In a recent Foreign Affairs article the author analyzes a propaganda television channel in one country which reminds me of a propaganda channel in another country. I have removed all references to the first country and inserted bracketed references for the second country:
Once the television audience’s attention has been grabbed, [this channel] sets about reshaping its perception of the world. The process starts with an assault on critical thinking. [This channel] is full of conspiracy theories and mysticism, not just about the nefarious [traitors and foreigners] who stand behind every public protest in [the country] but also about countless other threats lurking everywhere. Bizarre pseudoscience programs warn viewers about impending deadly fungi epidemics and introduce them to psychics who can enter their minds. Any sort of rational debate is rendered impossible by a constant stream of false assurances—illogical connections between two associations where two random facts are fused to create a distorted whole.

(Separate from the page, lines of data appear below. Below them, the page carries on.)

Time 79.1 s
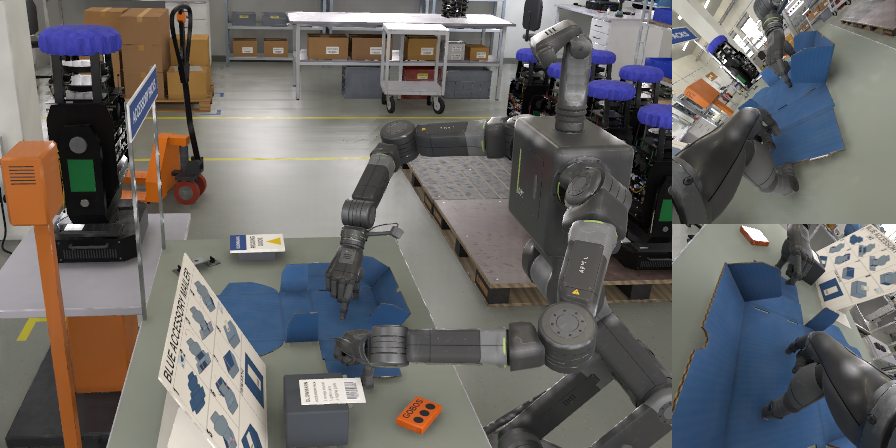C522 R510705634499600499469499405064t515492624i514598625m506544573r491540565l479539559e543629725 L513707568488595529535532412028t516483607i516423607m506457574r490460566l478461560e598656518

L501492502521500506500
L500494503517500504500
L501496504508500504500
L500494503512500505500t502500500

“A coincidence? I don’t think so!” — that’s the catch phrase of the popular talk-show host[s]. [These hosts have] famously asserted that a[n] education program that teaches children about bodily functions demonstrated the West’s appalling moral decline. [These hosts have] also attributed [Muslim] criticism of [the West] to a historical grudge that he said the [they] have harbored since suffering a military defeat [during the Crusades].
Having drawn in the viewers and disabled their critical defenses, [this channel] reaches deep into the nation’s emotional traumas. Politicians and presenters feed the audience nonstop reminders of the difficult [Cold War era], when, they argue, [Communists] cheered at the sight of a weakened [Homeland] and of the tremendous human toll of the two world wars. Saying that [this channel propagandizes] the past wouldn’t be quite correct; rather, [the channel] engages with history in a way that inflames traumas instead of healing them.
These kinds of tricks are not aimed at helping viewers achieve closure — in fact, they serve the opposite purpose. Coming to terms with the past requires that people bring their traumatic experiences into the realm of critical thinking in order to grapple with them—an approach used in psychotherapy. [This channel], by contrast, works more like a cult—heightening the vulnerability of its followers by forcing them to relive bad experiences without ever making peace with them.
Once viewers have been turned into emotional putty, [this channel] makes its final move: lifting the audience up with tales of glorious victories achieved by national leaders, from [the Founding Fathers to Ronald Reagan], thereby tying the viewers’ emotional uplift to [patriotic] heroics. The necessary [myth] is added as the icing on the cake—and by that point in time, the audience is ready to swallow almost anything.
The original article is about “Putin TV” or Russia’s Channel One, though it well describes the ways in which Fox News works. While I watch Fox only occasionally for academic reasons, it’s like entering another world, one in which everything is falling apart, enemies besiege us, our countrymen betray us, and only God and guns can save us from the coming political, military, and religious Apocalypse. In this television netherworld, anxiety, fear, and crisis are manufactured or kept at fever pitch so that calls to salvation will have maximum effect. While Fox makes for fascinating study, its national religion hold on the faithful is insidious.